One of the key components of trauma is re-experiencing something. When someone has been through a car accident and is traumatised, the person will be sitting chatting to someone and will get a flashback and will remember the vivid detail of the car coming towards them. We live in a society that re-experiences trauma. We do it through our rituals and the social mechanisms we have to remember. To some extent, those mechanisms also re-traumatise when they bring things back. Every time a bomb is mentioned in the news in Northern Ireland, a picture of La Mon comes up. I know some of the people injured in it and, for them, it re-traumatises them. Remembrance, in the broadest sense, is very important in terms of the things we remember from our history. We must remember that part of it is restimulating trauma and bringing it back into consciousness.

The link to what Dr. Mason was saying is transgenerational trauma. There are children who grew up in Northern Ireland who never had any direct experience of living in a society that was at conflict. They know nothing of what it was like in the 1970s, 1980s or 1990s. However, through the storytelling of fathers and mothers and the history of their family, they have been imbued with the trauma of what their family experienced in terms of persecution and injustice. While young people do not have a direct experience of trauma, their lives are disrupted because the trauma of their parents and their families is communicated to them. When the flag dispute comes up, they are primed and ready to act on it. The emotional energy is there, the hurt is there and the sense of personal hurt and victimisation is already present, transmitted through their families and able to be acted out when the opportunity arises. There are many links with deprivation and the economic situation. As those things start to kick in, people revert to a more primitive, atavistic way of living and that experience of hurt, victimisation and pain is more easily activated.

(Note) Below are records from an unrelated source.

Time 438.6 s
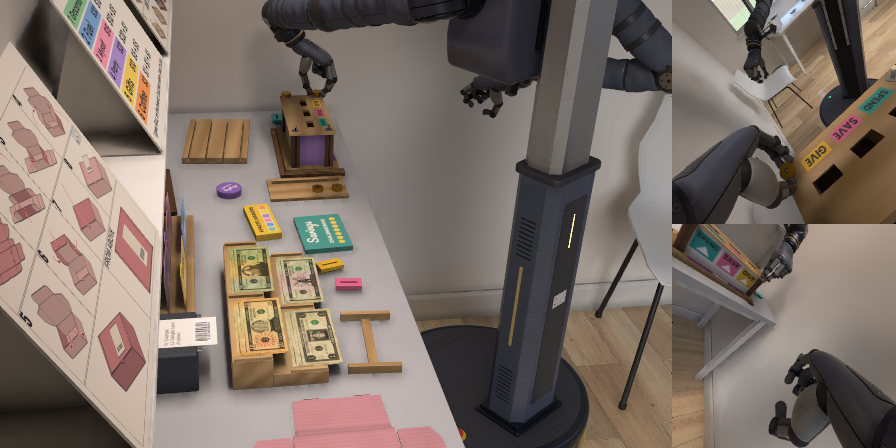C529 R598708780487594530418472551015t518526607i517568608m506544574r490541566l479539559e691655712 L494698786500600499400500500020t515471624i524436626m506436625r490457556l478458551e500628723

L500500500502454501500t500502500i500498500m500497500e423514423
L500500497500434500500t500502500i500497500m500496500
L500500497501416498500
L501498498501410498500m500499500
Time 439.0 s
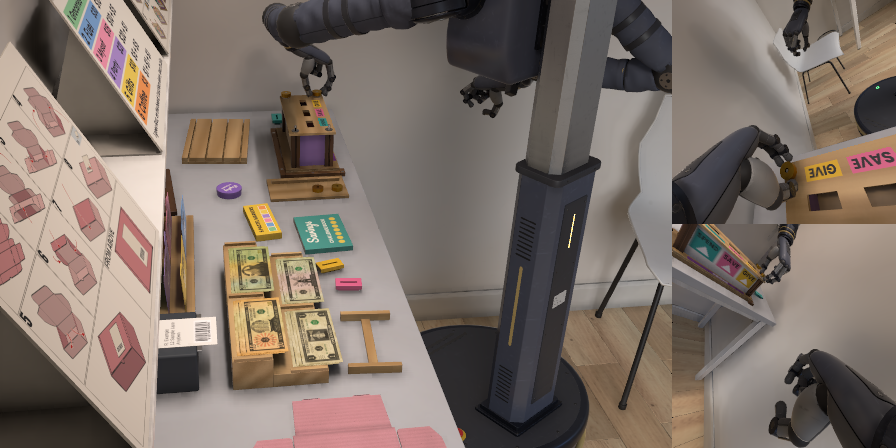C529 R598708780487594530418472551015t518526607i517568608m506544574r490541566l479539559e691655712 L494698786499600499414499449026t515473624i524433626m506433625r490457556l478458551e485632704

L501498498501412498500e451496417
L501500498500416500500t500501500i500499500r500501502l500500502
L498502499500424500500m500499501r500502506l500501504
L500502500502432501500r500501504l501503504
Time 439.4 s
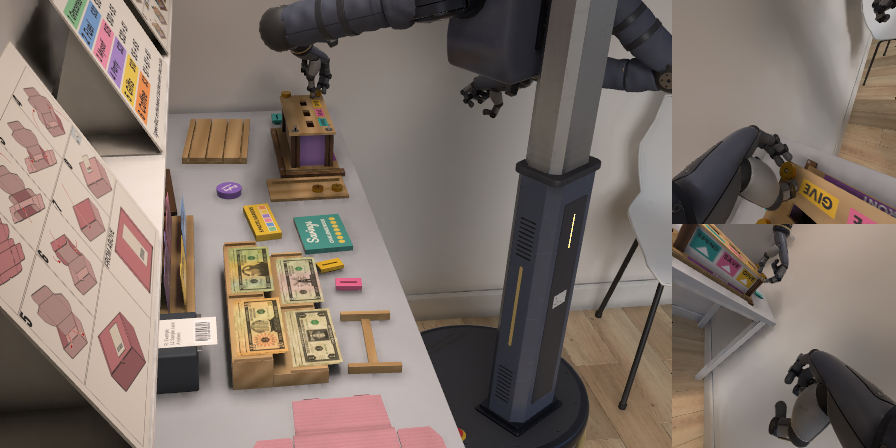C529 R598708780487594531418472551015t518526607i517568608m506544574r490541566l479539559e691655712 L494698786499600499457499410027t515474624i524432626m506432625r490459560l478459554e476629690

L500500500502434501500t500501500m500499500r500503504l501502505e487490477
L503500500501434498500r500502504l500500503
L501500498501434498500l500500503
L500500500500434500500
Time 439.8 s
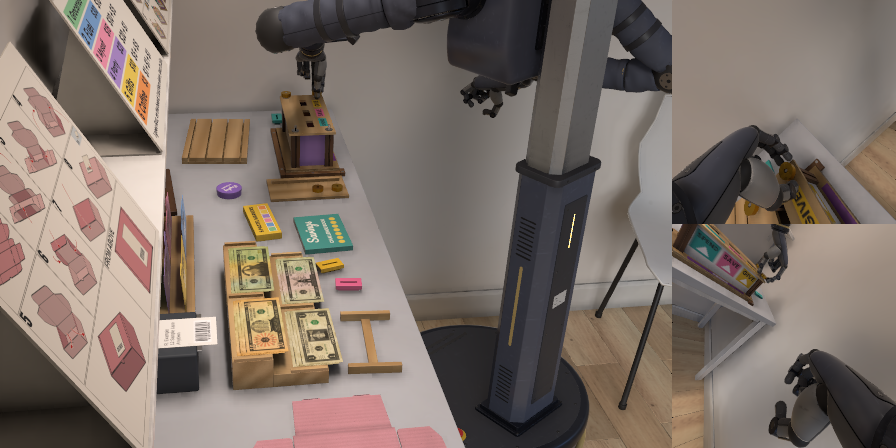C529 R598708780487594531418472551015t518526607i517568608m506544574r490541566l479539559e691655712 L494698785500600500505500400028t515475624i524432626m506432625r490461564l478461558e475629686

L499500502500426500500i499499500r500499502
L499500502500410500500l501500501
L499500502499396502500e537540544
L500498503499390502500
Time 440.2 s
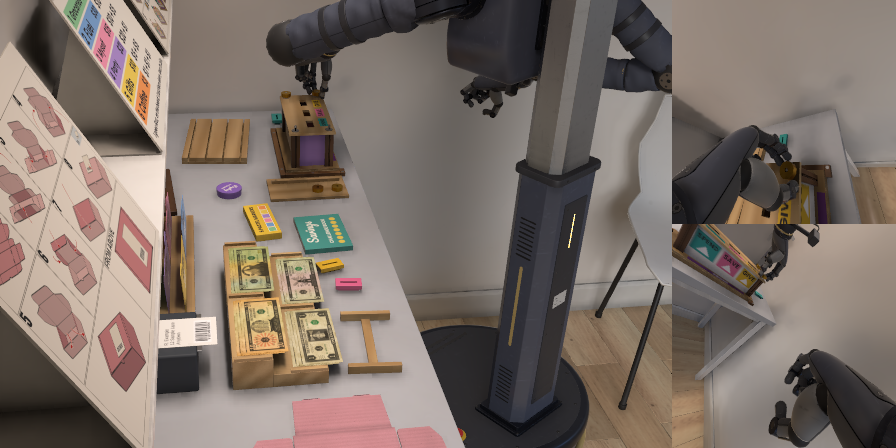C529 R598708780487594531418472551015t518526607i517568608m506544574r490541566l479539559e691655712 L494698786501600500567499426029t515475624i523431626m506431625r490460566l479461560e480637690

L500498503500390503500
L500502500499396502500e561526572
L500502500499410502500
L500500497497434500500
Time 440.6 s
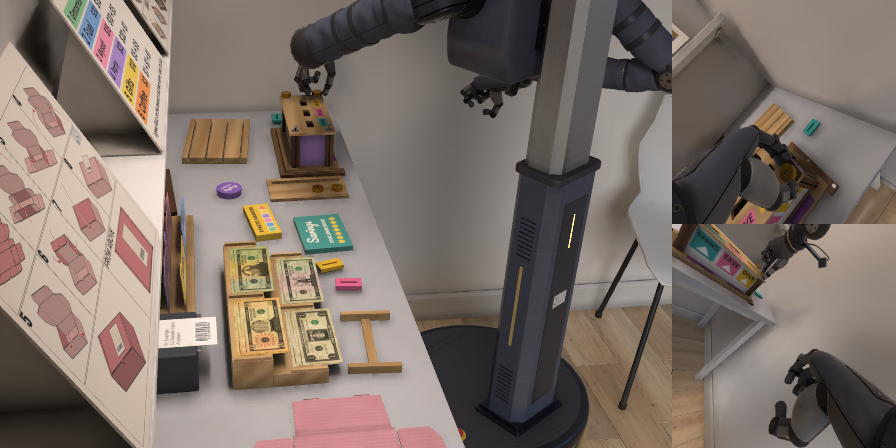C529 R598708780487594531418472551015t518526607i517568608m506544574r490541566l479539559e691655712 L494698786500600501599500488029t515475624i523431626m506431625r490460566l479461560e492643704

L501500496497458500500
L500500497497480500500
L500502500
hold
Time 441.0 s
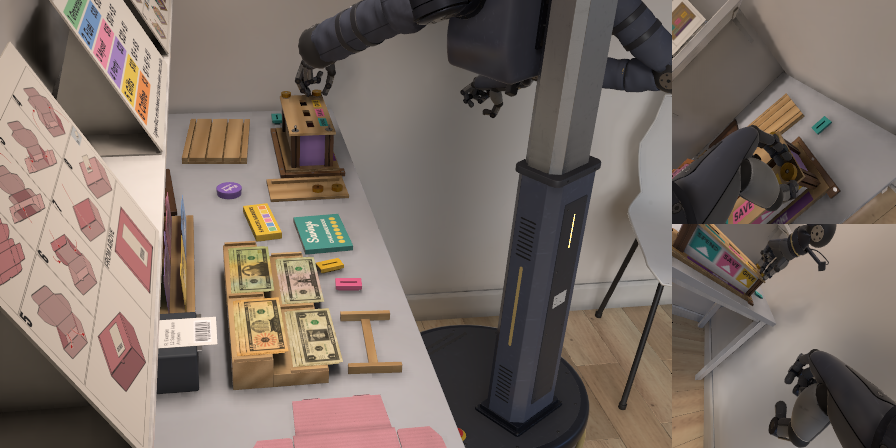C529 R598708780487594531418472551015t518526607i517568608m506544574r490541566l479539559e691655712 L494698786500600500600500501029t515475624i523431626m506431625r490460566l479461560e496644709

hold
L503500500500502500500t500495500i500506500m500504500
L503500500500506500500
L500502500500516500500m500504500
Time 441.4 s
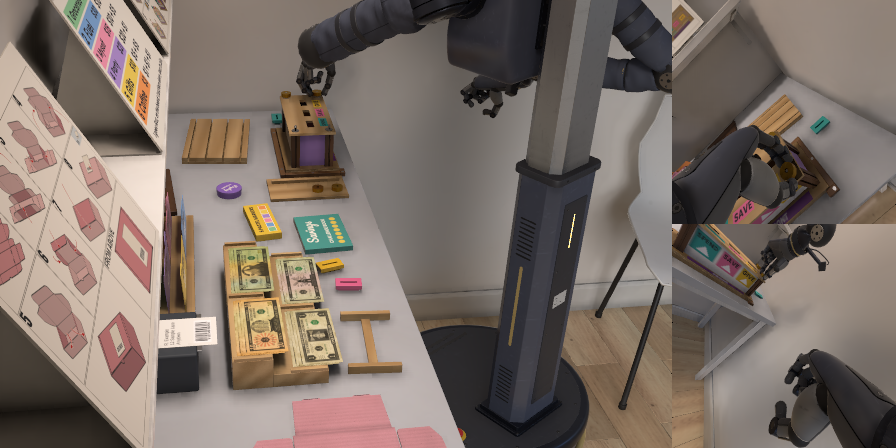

When we start talking about the future and reconciliation, one of the phrases that occurs frequently is "dealing with the past". I struggle to know what that means. The implication is that we do something and it goes away. What we have is people living with a deep sense of hurt and a huge sense of victimhood. This will not go away with simple action but needs to be processed. We live in a society that needs to be brought through a process. While the Good Friday Agreement brought in the appropriate institutions and gave us anything we could wish for from an institutional point of view, what will bring us forward from where we are sitting at the moment is not institutional but relational. It is about starting to deal with painful truths that are emotional, that concern how we see ourselves and know ourselves, and to do with what we have done to one another. Finding a way to begin to process that and talk about and deal with it is what dealing with the past is about. That is by far the hardest thing to do. It cannot be written down or legislated for but it involves courageous leadership, political leadership and, if I can pick up on the point made by Dr. Mason, it involves the churches acknowledging their role in this and saying sorry for it. It involves people saying that they have done wrong here or hurt people and that they are sorry and that we need a new future. That is very difficult.